Norquist’s group released a statement Wednesday that was distributed by the press office of Republicans on the tax-writing House Ways and Means Committee.
“ATR has consistently maintained that individual Members of Congress make a pledge to their constituents to oppose and vote against tax increases,” said the statement from Americans for Tax Reform. “The House this week will vote on a tax bill. This legislation—popularly known as “Plan B”—permanently prevents a tax increase on families making less than $1 million per year. Republicans supporting this bill are this week affirming to their constituents in writing that this bill—the sole purpose of which is to prevent tax increases—is consistent with the pledge they made to them.
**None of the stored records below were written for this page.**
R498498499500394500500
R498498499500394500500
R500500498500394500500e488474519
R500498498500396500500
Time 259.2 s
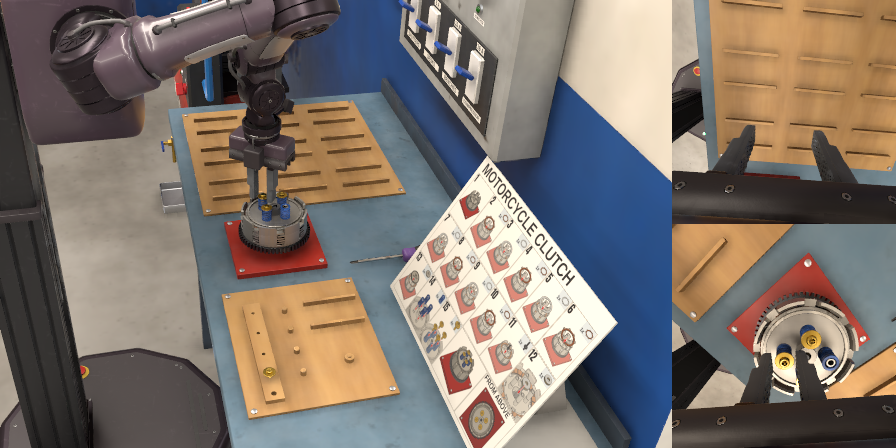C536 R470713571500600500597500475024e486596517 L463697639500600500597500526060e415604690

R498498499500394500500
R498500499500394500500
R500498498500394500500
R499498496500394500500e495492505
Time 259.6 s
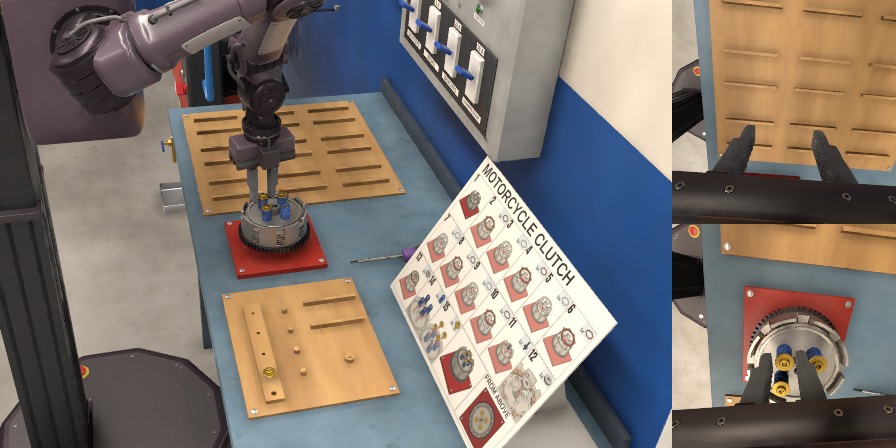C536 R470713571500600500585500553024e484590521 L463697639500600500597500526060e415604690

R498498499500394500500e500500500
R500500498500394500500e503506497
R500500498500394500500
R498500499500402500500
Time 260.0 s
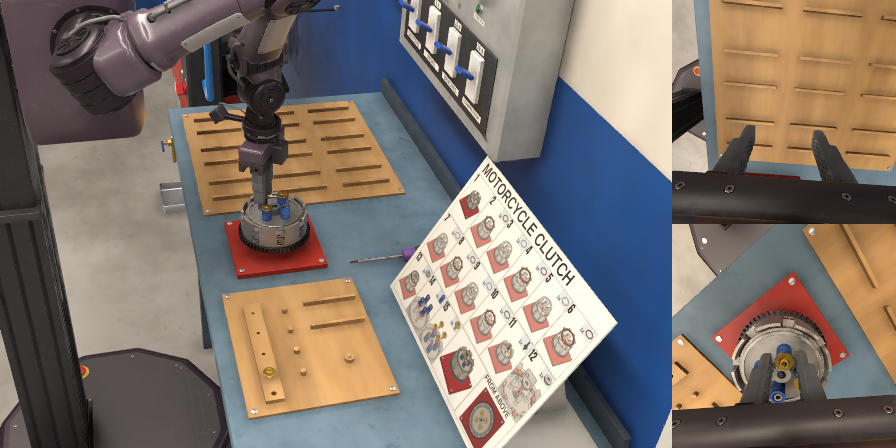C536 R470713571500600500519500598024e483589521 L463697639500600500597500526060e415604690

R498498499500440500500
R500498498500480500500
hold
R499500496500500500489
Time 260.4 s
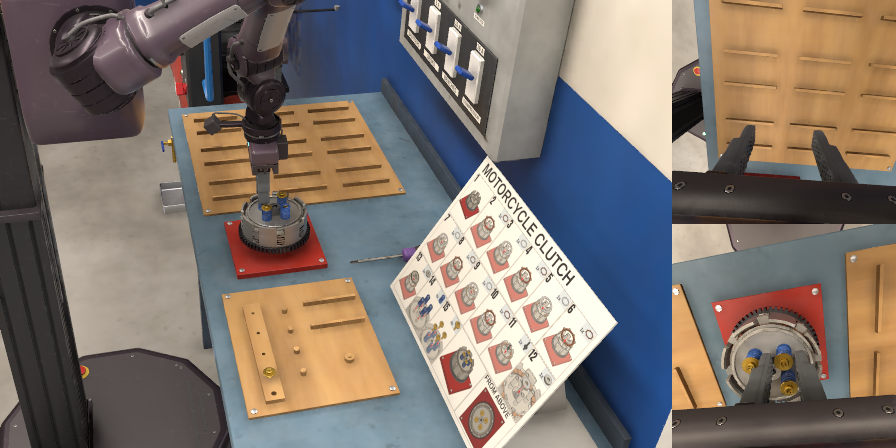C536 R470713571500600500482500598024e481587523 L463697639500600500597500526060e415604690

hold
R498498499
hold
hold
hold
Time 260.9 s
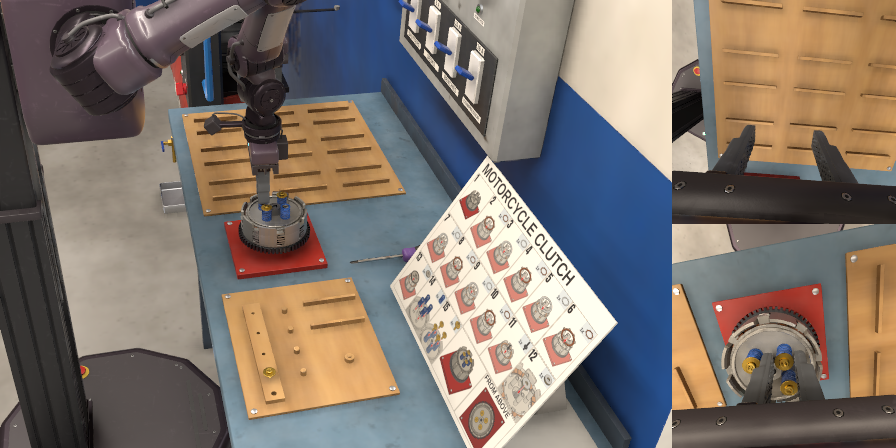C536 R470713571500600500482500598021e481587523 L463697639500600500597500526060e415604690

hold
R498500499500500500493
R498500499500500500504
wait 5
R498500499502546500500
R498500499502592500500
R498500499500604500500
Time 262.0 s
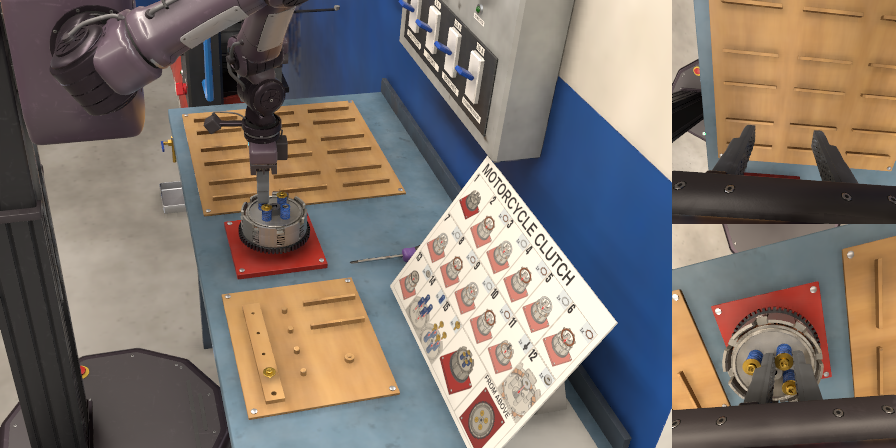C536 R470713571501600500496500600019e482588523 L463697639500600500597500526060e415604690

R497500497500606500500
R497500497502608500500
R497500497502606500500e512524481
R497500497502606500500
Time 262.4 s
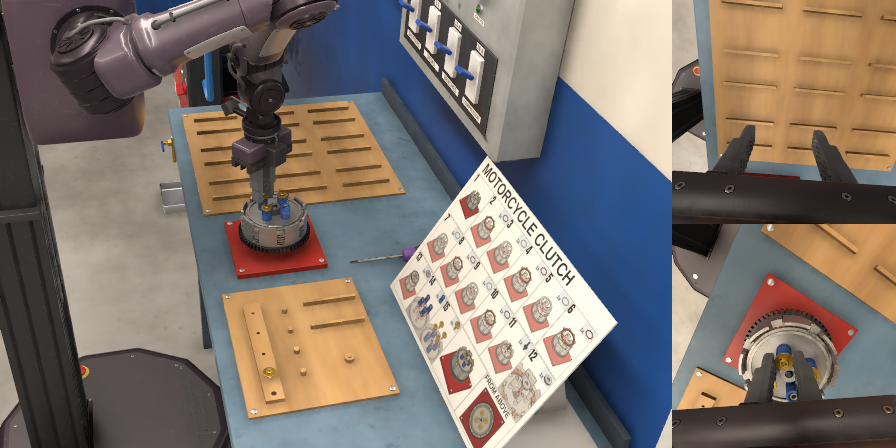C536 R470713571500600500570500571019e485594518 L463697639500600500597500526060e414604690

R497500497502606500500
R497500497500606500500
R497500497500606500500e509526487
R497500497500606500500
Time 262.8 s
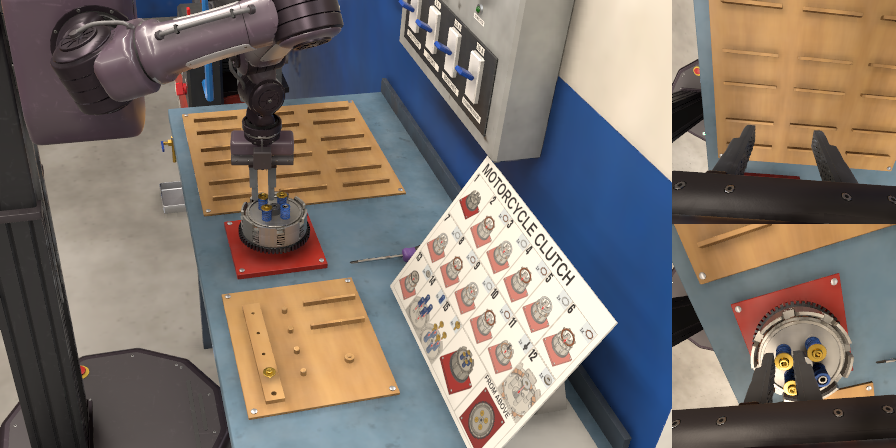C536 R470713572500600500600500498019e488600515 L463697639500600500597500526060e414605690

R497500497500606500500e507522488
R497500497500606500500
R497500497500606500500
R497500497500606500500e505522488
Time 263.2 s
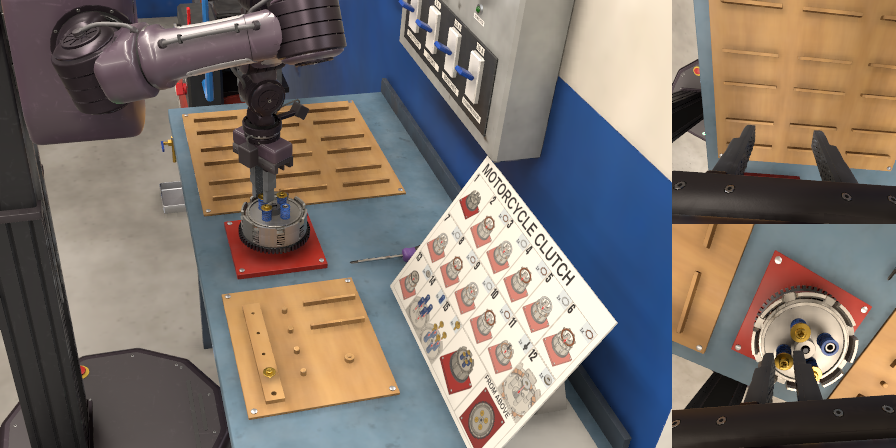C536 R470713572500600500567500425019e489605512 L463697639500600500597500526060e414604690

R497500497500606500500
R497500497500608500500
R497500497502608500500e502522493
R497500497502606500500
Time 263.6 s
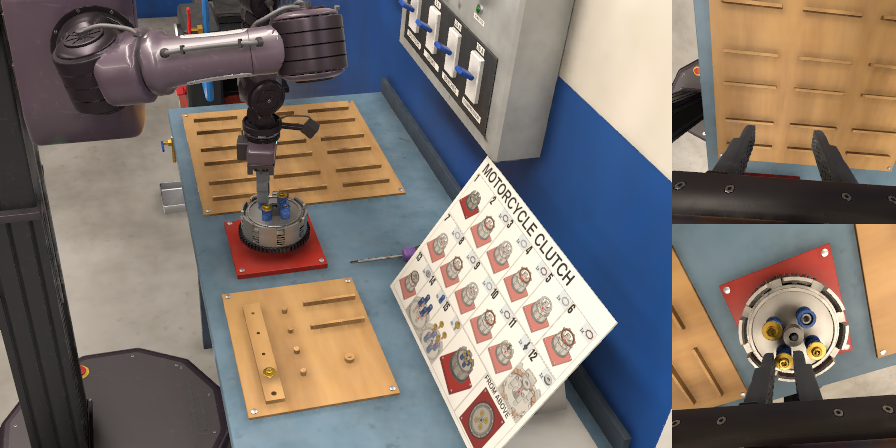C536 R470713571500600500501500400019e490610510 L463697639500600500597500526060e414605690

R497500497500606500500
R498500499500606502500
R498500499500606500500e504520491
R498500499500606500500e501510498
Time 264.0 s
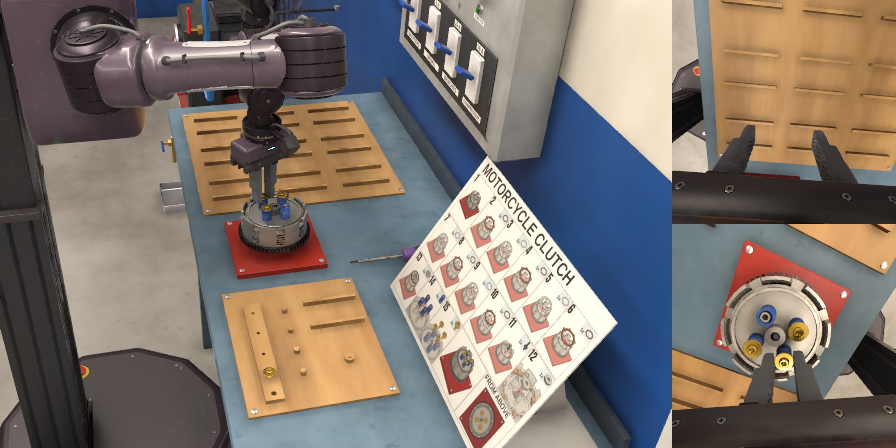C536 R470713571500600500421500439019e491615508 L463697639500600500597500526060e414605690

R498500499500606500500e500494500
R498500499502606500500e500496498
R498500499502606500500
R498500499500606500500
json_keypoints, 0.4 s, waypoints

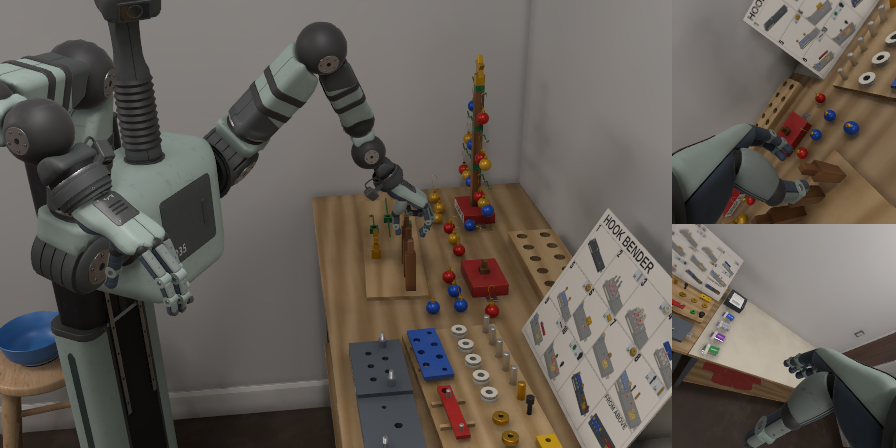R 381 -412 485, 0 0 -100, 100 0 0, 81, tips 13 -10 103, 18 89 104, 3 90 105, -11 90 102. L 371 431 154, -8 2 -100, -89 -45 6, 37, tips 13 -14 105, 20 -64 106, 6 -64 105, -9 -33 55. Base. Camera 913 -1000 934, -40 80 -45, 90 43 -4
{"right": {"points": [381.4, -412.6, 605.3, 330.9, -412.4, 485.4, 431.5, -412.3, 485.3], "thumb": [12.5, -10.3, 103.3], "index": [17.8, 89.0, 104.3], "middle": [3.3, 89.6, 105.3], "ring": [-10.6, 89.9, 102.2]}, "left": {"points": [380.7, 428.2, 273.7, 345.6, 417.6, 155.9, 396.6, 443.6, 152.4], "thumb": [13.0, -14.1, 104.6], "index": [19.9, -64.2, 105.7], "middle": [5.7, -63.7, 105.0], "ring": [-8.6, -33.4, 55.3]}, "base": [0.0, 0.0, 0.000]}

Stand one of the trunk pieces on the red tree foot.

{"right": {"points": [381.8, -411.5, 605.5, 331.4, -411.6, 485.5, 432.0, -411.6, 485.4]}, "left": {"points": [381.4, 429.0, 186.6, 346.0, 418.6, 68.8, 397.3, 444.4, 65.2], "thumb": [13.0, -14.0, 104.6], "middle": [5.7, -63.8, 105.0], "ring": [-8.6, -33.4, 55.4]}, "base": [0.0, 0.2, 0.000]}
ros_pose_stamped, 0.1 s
In ATR’s analysis, it is extremely difficult—if not impossible—to fault these Republicans’ assertion.
“In particular, in this Congress the House has already voted twice to prevent any tax increases on any American," ATR added. "When viewed with this in mind, and considering this tax bill contains no tax increases of any kind—in fact, it permanently prevents them—matters become more clear. Having finally seen actual legislation in writing, ATR is now able to make its determination about a legislative proposal related to the fiscal cliff. ATR will not consider a vote for this measure a violation of the Taxpayer Protection Pledge.”
Boehner's Plan B bill would permanently extend the current marginal tax rates for incomes up to $1 million. It would also permanently repeal the PEP and Pease limitation, make the $1,000 child credit permanent, and provide permanent relief from the so-called "marriage penalty." The bill would also permanently extend the reduced capital gains and dividend tax rates, with a top rate of 15 percent, for incomes up to $1 million.
In addition, the bill would permanently extend the 2012 estate tax rates with a $5 million exemption and a 35 percent top rate. It would also permanently extend the higher small business expensing limits under Section 179 and permanently patch the alternative minimum tax, including the interaction effects between the AMT patch and 2001 and 2003 tax cuts.
The White House, however, argued against the Plan B bill, pointing out that it would still provide those earning over $1 million with an average tax cut of about $50,000. Meanwhile, the bill does not extend the American Opportunity Tax Credit for tuition, nor improvements to the Earned Income Tax Credit and Child Tax Credit, raising taxes on an estimated 25 million working families with children and students, according to the White House.
A vote on the bill is expected Thursday in the House. Boehner is reportedly trying to round up enough votes among Republican lawmakers to pass the legislation despite opposition from some conservative groups such as the Club for Growth.